Figure 1. Representative data to show 13C isotopic enrichment in 3-phosphoglycerate.

Flux analysis requires metabolic model based interpretation of dynamic patterns of ¹³C-isotopic labelling of intermediate metabolites. Needless to say, the recursive data fitting exercise depends heavily on precise and quantitative data from mass spectrometry. Apart from the strength in modelling, researchers in this lab have developed state of the art experimental techniques to conduct ¹³C-labelling followed by the acquisition and analysis of mass spectrometric data using an AB Sciex LC-MS/MS instrument available in house. The computationally and experimentally challenging isotopic non-stationary approach has been perfected for ¹³C MFA to obtain fluxes that are significantly better resolved compared to those obtained in the stationary ¹³C MFA approach.

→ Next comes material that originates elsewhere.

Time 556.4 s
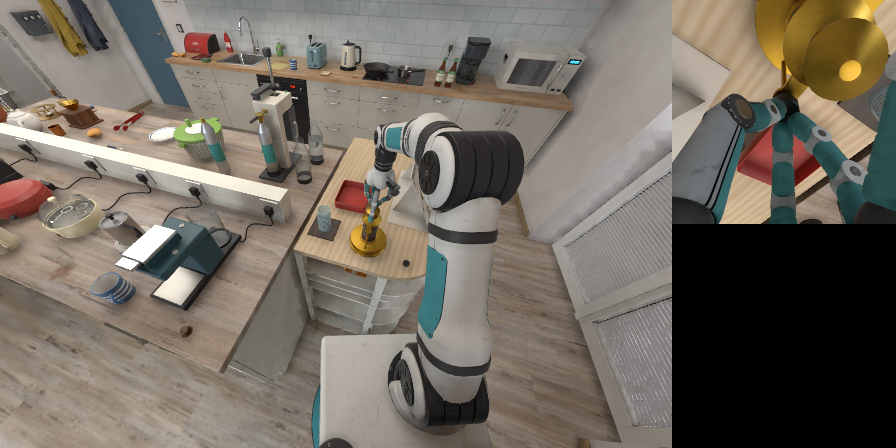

Figure 2. Flux map of cyanobacteria

Broader Impact- A single genetic perturbation can lead to sweeping changes in overall cellular metabolism. The researchers of this lab have demonstrated through their studies of a glycogen knockout mutant that there are cascading effects as a result of this mutation leading to an overall slowdown of gluconeogenesis pathway in the phototrophic metabolism of cyanobacteria. The excess carbon was found to be successfully redirected to desired products of heptadecane, pentadecane and 2,3-butanediol. This approach can be used for metabolic engineering based production of desired products. The approach can also be used to assess metabolic effects of candidate molecules during drug discovery process and will be complementary to the conventional toxicity assays.